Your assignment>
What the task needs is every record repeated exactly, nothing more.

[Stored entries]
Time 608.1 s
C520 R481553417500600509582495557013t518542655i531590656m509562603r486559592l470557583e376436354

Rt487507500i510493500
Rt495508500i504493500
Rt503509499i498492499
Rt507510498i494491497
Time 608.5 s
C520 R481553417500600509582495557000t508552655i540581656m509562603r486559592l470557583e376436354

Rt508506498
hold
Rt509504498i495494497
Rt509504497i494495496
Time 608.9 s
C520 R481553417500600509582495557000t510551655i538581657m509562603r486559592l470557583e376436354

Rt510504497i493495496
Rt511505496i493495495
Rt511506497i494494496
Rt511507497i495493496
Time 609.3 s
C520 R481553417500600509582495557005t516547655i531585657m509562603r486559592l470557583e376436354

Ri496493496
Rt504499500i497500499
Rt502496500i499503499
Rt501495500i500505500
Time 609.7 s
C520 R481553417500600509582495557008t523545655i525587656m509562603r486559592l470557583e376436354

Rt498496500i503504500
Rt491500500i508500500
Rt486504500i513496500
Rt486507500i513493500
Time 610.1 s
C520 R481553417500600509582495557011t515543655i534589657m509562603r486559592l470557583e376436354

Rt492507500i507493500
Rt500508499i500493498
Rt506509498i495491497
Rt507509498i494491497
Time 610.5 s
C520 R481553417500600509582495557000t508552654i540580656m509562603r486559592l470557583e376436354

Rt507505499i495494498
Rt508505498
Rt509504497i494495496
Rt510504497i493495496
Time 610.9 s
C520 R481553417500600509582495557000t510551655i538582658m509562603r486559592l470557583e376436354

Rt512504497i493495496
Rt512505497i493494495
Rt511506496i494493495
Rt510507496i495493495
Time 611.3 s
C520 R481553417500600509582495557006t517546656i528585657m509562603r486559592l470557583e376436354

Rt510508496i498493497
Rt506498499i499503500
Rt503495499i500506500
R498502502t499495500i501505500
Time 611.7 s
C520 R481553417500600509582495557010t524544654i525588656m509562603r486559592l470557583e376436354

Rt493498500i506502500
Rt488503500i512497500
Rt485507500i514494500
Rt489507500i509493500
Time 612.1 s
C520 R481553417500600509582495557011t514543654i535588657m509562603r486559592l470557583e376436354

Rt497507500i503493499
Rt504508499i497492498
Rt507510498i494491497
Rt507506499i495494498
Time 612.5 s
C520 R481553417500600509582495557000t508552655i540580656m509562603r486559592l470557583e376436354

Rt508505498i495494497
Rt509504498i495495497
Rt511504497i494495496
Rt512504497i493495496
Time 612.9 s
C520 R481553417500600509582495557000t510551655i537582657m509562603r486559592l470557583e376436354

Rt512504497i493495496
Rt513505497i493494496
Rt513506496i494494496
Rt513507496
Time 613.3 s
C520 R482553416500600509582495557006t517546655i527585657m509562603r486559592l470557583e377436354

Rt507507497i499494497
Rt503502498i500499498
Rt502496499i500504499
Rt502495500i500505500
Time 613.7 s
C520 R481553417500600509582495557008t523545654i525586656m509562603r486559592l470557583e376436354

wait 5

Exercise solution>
Time 608.1 s
C520 R481553417500600509582495557013t518542655i531590656m509562603r486559592l470557583e376436354

Rt487507500i510493500
Rt495508500i504493500
Rt503509499i498492499
Rt507510498i494491497
Time 608.5 s
C520 R481553417500600509582495557000t508552655i540581656m509562603r486559592l470557583e376436354

Rt508506498
hold
Rt509504498i495494497
Rt509504497i494495496
Time 608.9 s
C520 R481553417500600509582495557000t510551655i538581657m509562603r486559592l470557583e376436354

Rt510504497i493495496
Rt511505496i493495495
Rt511506497i494494496
Rt511507497i495493496
Time 609.3 s
C520 R481553417500600509582495557005t516547655i531585657m509562603r486559592l470557583e376436354

Ri496493496
Rt504499500i497500499
Rt502496500i499503499
Rt501495500i500505500
Time 609.7 s
C520 R481553417500600509582495557008t523545655i525587656m509562603r486559592l470557583e376436354

Rt498496500i503504500
Rt491500500i508500500
Rt486504500i513496500
Rt486507500i513493500
Time 610.1 s
C520 R481553417500600509582495557011t515543655i534589657m509562603r486559592l470557583e376436354

Rt492507500i507493500
Rt500508499i500493498
Rt506509498i495491497
Rt507509498i494491497
Time 610.5 s
C520 R481553417500600509582495557000t508552654i540580656m509562603r486559592l470557583e376436354

Rt507505499i495494498
Rt508505498
Rt509504497i494495496
Rt510504497i493495496
Time 610.9 s
C520 R481553417500600509582495557000t510551655i538582658m509562603r486559592l470557583e376436354

Rt512504497i493495496
Rt512505497i493494495
Rt511506496i494493495
Rt510507496i495493495
Time 611.3 s
C520 R481553417500600509582495557006t517546656i528585657m509562603r486559592l470557583e376436354

Rt510508496i498493497
Rt506498499i499503500
Rt503495499i500506500
R498502502t499495500i501505500
Time 611.7 s
C520 R481553417500600509582495557010t524544654i525588656m509562603r486559592l470557583e376436354

Rt493498500i506502500
Rt488503500i512497500
Rt485507500i514494500
Rt489507500i509493500
Time 612.1 s
C520 R481553417500600509582495557011t514543654i535588657m509562603r486559592l470557583e376436354

Rt497507500i503493499
Rt504508499i497492498
Rt507510498i494491497
Rt507506499i495494498
Time 612.5 s
C520 R481553417500600509582495557000t508552655i540580656m509562603r486559592l470557583e376436354

Rt508505498i495494497
Rt509504498i495495497
Rt511504497i494495496
Rt512504497i493495496
Time 612.9 s
C520 R481553417500600509582495557000t510551655i537582657m509562603r486559592l470557583e376436354

Rt512504497i493495496
Rt513505497i493494496
Rt513506496i494494496
Rt513507496
Time 613.3 s
C520 R482553416500600509582495557006t517546655i527585657m509562603r486559592l470557583e377436354

Rt507507497i499494497
Rt503502498i500499498
Rt502496499i500504499
Rt502495500i500505500
Time 613.7 s
C520 R481553417500600509582495557008t523545654i525586656m509562603r486559592l470557583e376436354

wait 5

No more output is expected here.